Trying to understand how to design circuits

Now you'll have to get Jim to autograph your copy of Bob's book. :-) I do wish Barrie Gilbert would write a book. His papers, occasional book chapters, and patents are entirely too short. And it's too bad Robert Widler didn't write an IC design-tricks book. All we have are a few papers and NSC design notes.

--
 Thanks,
    - Win
Reply to
Winfield Hill
Loading thread data ...

*ALL* "new" design is a randam variation from an existing design.

If the design were *all* new, it would have say, no diff pairs, no cascods, no source followers no etc, that is, it could only be an aimless connection of component terminals, and could not possible achieve anything.

If the new design had no random component, it would, by definition, be derivable from existing designs, in which case it couldn't be genuinely new. Random generation is the only way to produce a non derivable result. If it is random then we have no control over it, by definition. Its random. The brain is a Darwinian machine, and that is how it produces "new" designs. Copying, Selection and Randam variation is all there is.
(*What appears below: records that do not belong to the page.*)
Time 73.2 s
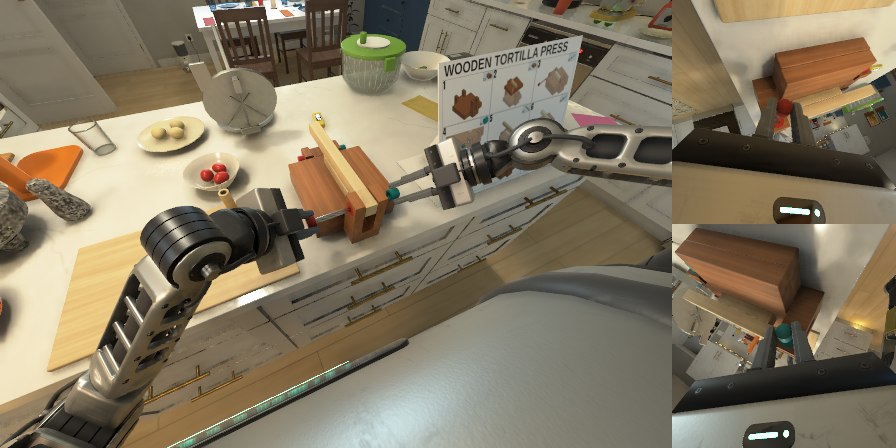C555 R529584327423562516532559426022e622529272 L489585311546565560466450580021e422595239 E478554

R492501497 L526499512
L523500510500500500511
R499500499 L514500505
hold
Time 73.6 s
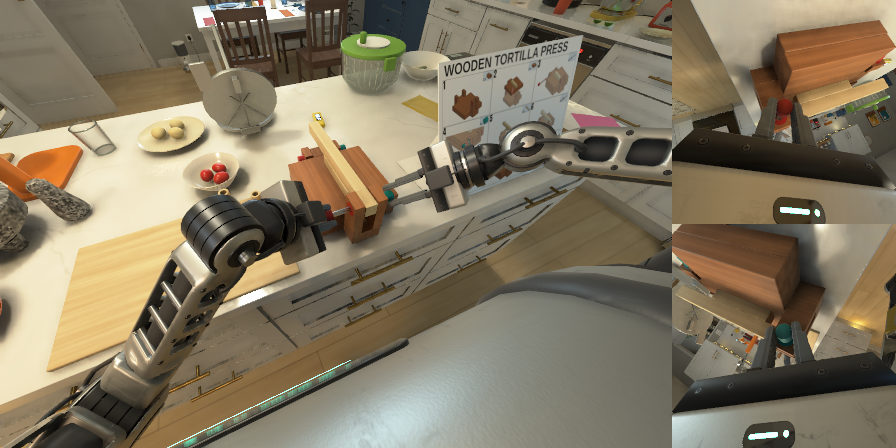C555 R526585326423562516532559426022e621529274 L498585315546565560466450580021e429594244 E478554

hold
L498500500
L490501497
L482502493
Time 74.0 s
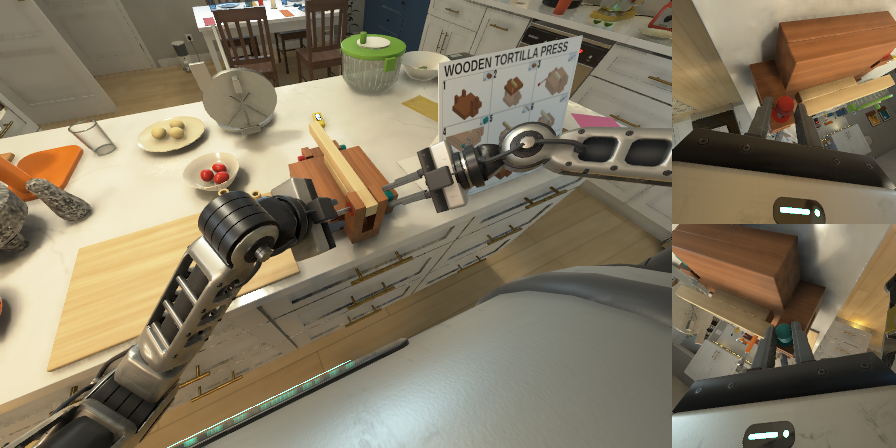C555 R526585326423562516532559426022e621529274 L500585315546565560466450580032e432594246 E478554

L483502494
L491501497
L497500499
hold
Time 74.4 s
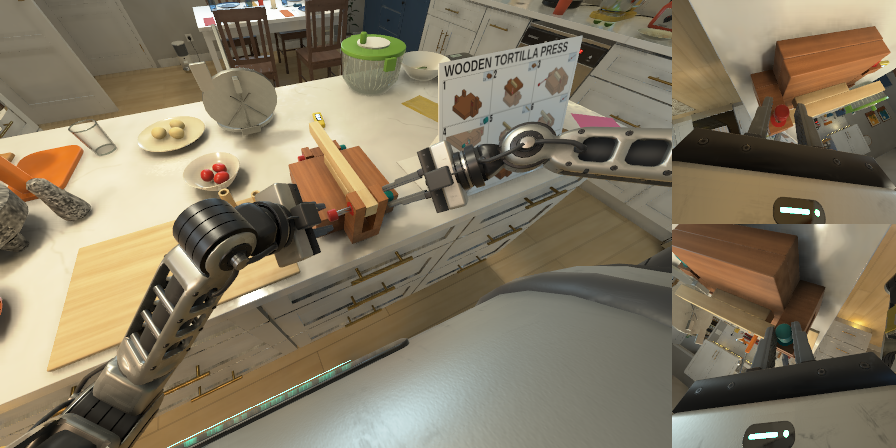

John, you seen to think that there is merit in coming up with something new. Why? The brain can only do this by a random process, so what's superior about generating something by accident? For example, it way harder to copy a complicated arpeggio and play it fast, then to generate new music. Its piss easy to hit some random notes on a piano.

Kevin Aylward snipped-for-privacy@anasoft.co.uk

formatting link
SuperSpice, a very affordable Mixed-Mode Windows Simulator with Schematic Capture, Waveform Display, FFT's and Filter Design.

Reply to
Kevin Aylward

With all due respect John, I would have to see *proof* that such "new" topologies actually were superior to the well trusted existing ones.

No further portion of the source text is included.